In a world where every single is the biggest hit, every song the best one ever, Neal McCoy has had his share of feel good radio records, a few meaningful ballads, the BMI Song of the Year with “Wink” and “The Shake” and a whole lot of fun. But he’s spent almost two decades chasing ‘that song.’
With “A-OK, the song that co-producer Blake Shelton found the Longview, Texan entertainer, McCoy’s quest may be over. With its bouncing beat, bright melody and yes, pure Andy Griffith whistle, the song about seeing the glass as half-full and the smile upside down in a frown, along with the Barry Dean/Luke Laird/Brett Eldridge mid-tempo, is the perfect distillation of McCoy’s always effervescent show.
“I think any song that says ‘It’s gonna be okay, it’s gonna be alright…’ and feels like this one does, has got to be a winner. People really wanna hear, and almost need to hear, that right now…Times being the way they are, and something that makes people feel good? Well, anyone who knows me knows I’m all about that,” McCoy explains.
Ask anyone about Neal McCoy, and they may not be able to name all of the songs, but they’ll go on and on about his live concerts: full-tilt celebrations of music, life, laughter, joy and yes, his five #1s. But don’t make it about Neal McCoy, he sure wouldn’t.
“I think when people come to see you, sure they want to hear your music,” he explains. “But they really wanna be somewhere that makes’em forget their troubles for a little bit; to have some fun, to laugh and remember how good life can be. I always say, they’re not fans…they’re friends and I want’em to have a good time.”
Modesty aside, McCoy has sold over 6 million albums. His entrance into the country music world was championed by Hall of Famer Charley Pride, and his return is being orchestrated by CMA Entertainer of the Year nominee and reigning Male Vocalist of the Year Blake Shelton, and CMA/ACM Album, Single and Female Vocalist of the Year Miranda Lambert.
People like that know music – and performing. Those who came before and those who’re now setting the standard both recognize how special McCoy’s kind of country is.
Or as Blake Shelton himself says, “The only thing that blows me away more than Neal McCoy in concert is the fact he asked me to be involved in making his new album…. I’m honored to work with a hero of mine.”
And the album helmed by Lambert, Shelton and guitar-slinger Brent Rowan is no less special. Nashville’s very best writers – Song of the Year winner Tom Douglas, Rivers Rutherford, Jamey Johnson, Allen Shamblin, and new hitmakers Luke Laird, Brett Eldredge, George Terren & Barry Dean – have all opened up their secret stash of songs saved for the very few who deserve them to provide the songs for XII, McCoy’s Blaster Records debut.
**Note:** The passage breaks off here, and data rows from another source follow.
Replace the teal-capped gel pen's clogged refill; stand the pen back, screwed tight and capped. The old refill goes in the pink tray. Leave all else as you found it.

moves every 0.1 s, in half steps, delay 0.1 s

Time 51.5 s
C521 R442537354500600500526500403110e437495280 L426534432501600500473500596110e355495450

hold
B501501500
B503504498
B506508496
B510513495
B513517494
“It’s like my shows, a little bit of everything that makes music special,” explains the man who’s done 15 USO tours, represented President Bush at the inauguration of Phillipine President Arroyo, established the East Texas Angel Network 17 years ago for children with life threatening illnesses, helping over 400 families along the way, and co-written the good natured “Lucky Enough,” an all street corner bravado shuffle and bright-eyed look at life, dreams and love.
“There is so much great music…beyond the labels…we have a little bit of church, a little bit of bar-room, a couple ballads that’ll encourage, and a real Texas thing about finding your groove in the midst of heartbreak with a cold beer and a good jukebox,” McCoy explains.
“It’s like me, but it’s better. Blake and Miranda had definite ideas about what this should be. Blake had met me in ’95 when he’d first come to town and was looking around. He walked in the front door of Atlantic Records – and there I was in the lobby answering phones. I’d had a couple hits by then, but I was goofy like that,” he adds.
“We met again years later, doing radio interviews – and he told me about that. That he couldn’t believe it; but that’s the kinda guys we both are. And Miranda, she’d grown up 30 miles away, playing talent shows around the area and dreaming of doing what I was doing…so, they came to this more invested than I would’ve ever imagined. Both of them get who I am and what makes me, me, and that was what drove all their decisions. That’s Blake playing a lot of the acoustic guitar – and you can hear’em singing all over the single. They had such good ideas, you almost couldn’t hold’em back.”